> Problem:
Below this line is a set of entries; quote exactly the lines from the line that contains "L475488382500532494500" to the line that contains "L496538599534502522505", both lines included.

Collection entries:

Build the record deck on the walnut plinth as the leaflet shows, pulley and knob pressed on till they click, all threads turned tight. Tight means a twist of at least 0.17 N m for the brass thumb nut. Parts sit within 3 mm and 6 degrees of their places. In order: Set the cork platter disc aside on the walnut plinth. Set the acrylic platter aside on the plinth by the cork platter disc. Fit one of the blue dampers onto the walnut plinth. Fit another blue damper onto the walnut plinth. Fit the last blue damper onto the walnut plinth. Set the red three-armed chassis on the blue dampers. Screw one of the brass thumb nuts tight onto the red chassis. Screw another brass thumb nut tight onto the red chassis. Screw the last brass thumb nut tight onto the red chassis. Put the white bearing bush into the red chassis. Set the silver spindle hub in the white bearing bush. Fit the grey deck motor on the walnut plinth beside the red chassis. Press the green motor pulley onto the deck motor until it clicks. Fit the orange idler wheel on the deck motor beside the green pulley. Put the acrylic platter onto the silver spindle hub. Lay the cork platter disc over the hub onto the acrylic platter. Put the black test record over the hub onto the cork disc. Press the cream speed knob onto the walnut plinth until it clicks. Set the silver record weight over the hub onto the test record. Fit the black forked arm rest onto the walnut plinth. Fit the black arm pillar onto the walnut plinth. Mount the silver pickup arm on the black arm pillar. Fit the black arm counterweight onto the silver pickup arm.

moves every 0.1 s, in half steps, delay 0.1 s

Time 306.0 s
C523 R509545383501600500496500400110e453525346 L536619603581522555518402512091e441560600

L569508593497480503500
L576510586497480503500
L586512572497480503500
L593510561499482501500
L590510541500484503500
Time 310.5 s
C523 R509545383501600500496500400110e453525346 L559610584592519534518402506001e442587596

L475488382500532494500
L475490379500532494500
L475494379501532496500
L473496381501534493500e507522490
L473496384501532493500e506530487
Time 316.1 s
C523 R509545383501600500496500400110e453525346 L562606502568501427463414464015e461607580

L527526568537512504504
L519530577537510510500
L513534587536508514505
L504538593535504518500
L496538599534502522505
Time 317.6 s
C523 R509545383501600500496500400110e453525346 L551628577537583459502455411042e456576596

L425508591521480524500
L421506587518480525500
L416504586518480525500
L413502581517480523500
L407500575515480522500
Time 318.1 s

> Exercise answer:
L475488382500532494500
L475490379500532494500
L475494379501532496500
L473496381501534493500e507522490
L473496384501532493500e506530487
Time 316.1 s
C523 R509545383501600500496500400110e453525346 L562606502568501427463414464015e461607580

L527526568537512504504
L519530577537510510500
L513534587536508514505
L504538593535504518500
L496538599534502522505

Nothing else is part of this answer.